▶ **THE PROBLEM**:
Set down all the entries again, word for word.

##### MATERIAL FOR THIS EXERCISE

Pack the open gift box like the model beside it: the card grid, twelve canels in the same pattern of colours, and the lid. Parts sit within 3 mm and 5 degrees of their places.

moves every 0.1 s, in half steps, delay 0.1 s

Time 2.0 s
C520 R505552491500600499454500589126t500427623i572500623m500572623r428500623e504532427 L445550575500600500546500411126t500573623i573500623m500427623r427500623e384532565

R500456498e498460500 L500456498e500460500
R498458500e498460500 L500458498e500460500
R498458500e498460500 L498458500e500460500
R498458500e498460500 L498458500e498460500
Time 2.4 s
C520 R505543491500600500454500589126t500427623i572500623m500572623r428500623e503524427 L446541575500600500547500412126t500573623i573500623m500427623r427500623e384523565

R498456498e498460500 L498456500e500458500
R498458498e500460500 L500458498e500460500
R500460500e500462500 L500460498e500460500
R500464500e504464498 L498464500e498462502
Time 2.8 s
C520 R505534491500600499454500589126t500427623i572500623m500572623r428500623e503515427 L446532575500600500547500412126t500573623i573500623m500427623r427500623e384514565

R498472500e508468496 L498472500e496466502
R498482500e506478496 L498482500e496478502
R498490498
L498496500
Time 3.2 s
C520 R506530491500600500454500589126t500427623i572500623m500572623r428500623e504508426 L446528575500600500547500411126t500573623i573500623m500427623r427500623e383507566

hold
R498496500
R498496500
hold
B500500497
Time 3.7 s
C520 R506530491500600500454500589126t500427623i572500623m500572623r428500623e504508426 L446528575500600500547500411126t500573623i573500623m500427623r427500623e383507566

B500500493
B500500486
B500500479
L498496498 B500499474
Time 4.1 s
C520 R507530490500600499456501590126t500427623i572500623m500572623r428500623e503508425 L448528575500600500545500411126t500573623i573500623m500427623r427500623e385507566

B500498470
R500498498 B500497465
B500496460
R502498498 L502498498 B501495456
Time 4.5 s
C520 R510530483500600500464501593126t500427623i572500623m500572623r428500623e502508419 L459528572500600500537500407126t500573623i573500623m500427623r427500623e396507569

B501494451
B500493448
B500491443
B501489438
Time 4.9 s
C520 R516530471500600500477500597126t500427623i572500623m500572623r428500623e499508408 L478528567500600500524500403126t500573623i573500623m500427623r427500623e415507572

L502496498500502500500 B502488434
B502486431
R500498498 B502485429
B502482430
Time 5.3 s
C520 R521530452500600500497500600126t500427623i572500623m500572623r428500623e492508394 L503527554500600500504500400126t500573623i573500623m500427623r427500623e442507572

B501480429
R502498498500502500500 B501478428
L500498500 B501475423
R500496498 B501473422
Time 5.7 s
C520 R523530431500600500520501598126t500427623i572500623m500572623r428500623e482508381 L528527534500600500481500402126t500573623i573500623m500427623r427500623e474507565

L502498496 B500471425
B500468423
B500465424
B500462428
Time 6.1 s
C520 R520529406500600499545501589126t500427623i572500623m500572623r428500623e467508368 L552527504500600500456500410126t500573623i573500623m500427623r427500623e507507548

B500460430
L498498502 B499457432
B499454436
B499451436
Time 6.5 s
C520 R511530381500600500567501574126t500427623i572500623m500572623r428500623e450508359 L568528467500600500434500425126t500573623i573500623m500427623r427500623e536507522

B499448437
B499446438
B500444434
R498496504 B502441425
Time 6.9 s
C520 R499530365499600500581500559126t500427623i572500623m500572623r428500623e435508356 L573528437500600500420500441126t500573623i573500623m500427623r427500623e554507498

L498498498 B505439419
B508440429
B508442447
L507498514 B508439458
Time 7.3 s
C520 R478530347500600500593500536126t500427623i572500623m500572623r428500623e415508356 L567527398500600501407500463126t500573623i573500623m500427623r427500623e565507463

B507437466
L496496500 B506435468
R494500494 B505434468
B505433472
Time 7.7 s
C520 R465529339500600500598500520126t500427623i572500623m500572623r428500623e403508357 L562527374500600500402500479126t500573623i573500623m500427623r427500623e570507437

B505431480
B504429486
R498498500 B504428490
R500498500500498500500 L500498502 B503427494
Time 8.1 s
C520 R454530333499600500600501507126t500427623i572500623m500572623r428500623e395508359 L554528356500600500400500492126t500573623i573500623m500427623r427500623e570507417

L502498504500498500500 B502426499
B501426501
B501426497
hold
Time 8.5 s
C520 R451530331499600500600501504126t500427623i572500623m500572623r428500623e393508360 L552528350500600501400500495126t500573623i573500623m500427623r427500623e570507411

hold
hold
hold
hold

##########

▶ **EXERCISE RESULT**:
Pack the open gift box like the model beside it: the card grid, twelve canels in the same pattern of colours, and the lid. Parts sit within 3 mm and 5 degrees of their places.

moves every 0.1 s, in half steps, delay 0.1 s

Time 2.0 s
C520 R505552491500600499454500589126t500427623i572500623m500572623r428500623e504532427 L445550575500600500546500411126t500573623i573500623m500427623r427500623e384532565

R500456498e498460500 L500456498e500460500
R498458500e498460500 L500458498e500460500
R498458500e498460500 L498458500e500460500
R498458500e498460500 L498458500e498460500
Time 2.4 s
C520 R505543491500600500454500589126t500427623i572500623m500572623r428500623e503524427 L446541575500600500547500412126t500573623i573500623m500427623r427500623e384523565

R498456498e498460500 L498456500e500458500
R498458498e500460500 L500458498e500460500
R500460500e500462500 L500460498e500460500
R500464500e504464498 L498464500e498462502
Time 2.8 s
C520 R505534491500600499454500589126t500427623i572500623m500572623r428500623e503515427 L446532575500600500547500412126t500573623i573500623m500427623r427500623e384514565

R498472500e508468496 L498472500e496466502
R498482500e506478496 L498482500e496478502
R498490498
L498496500
Time 3.2 s
C520 R506530491500600500454500589126t500427623i572500623m500572623r428500623e504508426 L446528575500600500547500411126t500573623i573500623m500427623r427500623e383507566

hold
R498496500
R498496500
hold
B500500497
Time 3.7 s
C520 R506530491500600500454500589126t500427623i572500623m500572623r428500623e504508426 L446528575500600500547500411126t500573623i573500623m500427623r427500623e383507566

B500500493
B500500486
B500500479
L498496498 B500499474
Time 4.1 s
C520 R507530490500600499456501590126t500427623i572500623m500572623r428500623e503508425 L448528575500600500545500411126t500573623i573500623m500427623r427500623e385507566

B500498470
R500498498 B500497465
B500496460
R502498498 L502498498 B501495456
Time 4.5 s
C520 R510530483500600500464501593126t500427623i572500623m500572623r428500623e502508419 L459528572500600500537500407126t500573623i573500623m500427623r427500623e396507569

B501494451
B500493448
B500491443
B501489438
Time 4.9 s
C520 R516530471500600500477500597126t500427623i572500623m500572623r428500623e499508408 L478528567500600500524500403126t500573623i573500623m500427623r427500623e415507572

L502496498500502500500 B502488434
B502486431
R500498498 B502485429
B502482430
Time 5.3 s
C520 R521530452500600500497500600126t500427623i572500623m500572623r428500623e492508394 L503527554500600500504500400126t500573623i573500623m500427623r427500623e442507572

B501480429
R502498498500502500500 B501478428
L500498500 B501475423
R500496498 B501473422
Time 5.7 s
C520 R523530431500600500520501598126t500427623i572500623m500572623r428500623e482508381 L528527534500600500481500402126t500573623i573500623m500427623r427500623e474507565

L502498496 B500471425
B500468423
B500465424
B500462428
Time 6.1 s
C520 R520529406500600499545501589126t500427623i572500623m500572623r428500623e467508368 L552527504500600500456500410126t500573623i573500623m500427623r427500623e507507548

B500460430
L498498502 B499457432
B499454436
B499451436
Time 6.5 s
C520 R511530381500600500567501574126t500427623i572500623m500572623r428500623e450508359 L568528467500600500434500425126t500573623i573500623m500427623r427500623e536507522

B499448437
B499446438
B500444434
R498496504 B502441425
Time 6.9 s
C520 R499530365499600500581500559126t500427623i572500623m500572623r428500623e435508356 L573528437500600500420500441126t500573623i573500623m500427623r427500623e554507498

L498498498 B505439419
B508440429
B508442447
L507498514 B508439458
Time 7.3 s
C520 R478530347500600500593500536126t500427623i572500623m500572623r428500623e415508356 L567527398500600501407500463126t500573623i573500623m500427623r427500623e565507463

B507437466
L496496500 B506435468
R494500494 B505434468
B505433472
Time 7.7 s
C520 R465529339500600500598500520126t500427623i572500623m500572623r428500623e403508357 L562527374500600500402500479126t500573623i573500623m500427623r427500623e570507437

B505431480
B504429486
R498498500 B504428490
R500498500500498500500 L500498502 B503427494
Time 8.1 s
C520 R454530333499600500600501507126t500427623i572500623m500572623r428500623e395508359 L554528356500600500400500492126t500573623i573500623m500427623r427500623e570507417

L502498504500498500500 B502426499
B501426501
B501426497
hold
Time 8.5 s
C520 R451530331499600500600501504126t500427623i572500623m500572623r428500623e393508360 L552528350500600501400500495126t500573623i573500623m500427623r427500623e570507411

hold
hold
hold
hold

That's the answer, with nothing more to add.